Il subsiste toutefois une inquiétude légitime : mieux formés, ces médecins pourraient intéresser des institutions régionales ou internationales ou encore des entreprises privées, et se retrouver en poste, par exemple, à Genève. Adrien Hounsa, le chef du service de logistique de la direction béninoise des vaccinations, ne le cache pas : la fuite des cerveaux est un réel problème. Bien formés mais peu et irrégulièrement payés, ces médecins pourraient répondre aux sirènes d’un salaire meilleur et d’un poste administratif.
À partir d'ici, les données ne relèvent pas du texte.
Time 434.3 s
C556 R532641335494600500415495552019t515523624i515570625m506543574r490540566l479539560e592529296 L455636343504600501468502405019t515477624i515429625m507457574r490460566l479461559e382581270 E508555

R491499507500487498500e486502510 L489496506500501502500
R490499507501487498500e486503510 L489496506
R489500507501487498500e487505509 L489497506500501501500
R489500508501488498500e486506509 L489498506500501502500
Epivac a contourné cet écueil en signant un « contrat moral » avec ses stagiaires : une fois diplômés, ils doivent rester en poste pendant au minimum deux ans, histoire de transmettre ces nouveaux outils et méthodes de travail à leur équipe. Un aspect très important pour toute l’équipe à l’origine du programme. De l’élaboration d’un réseau entre les diplômés d’une part, et des diplômés envers leurs équipes d’autre part dépendra en partie la pérennisation de ce programme original fondé sur une triple coopération : interétatique, interuniversitaire et interstatutaire.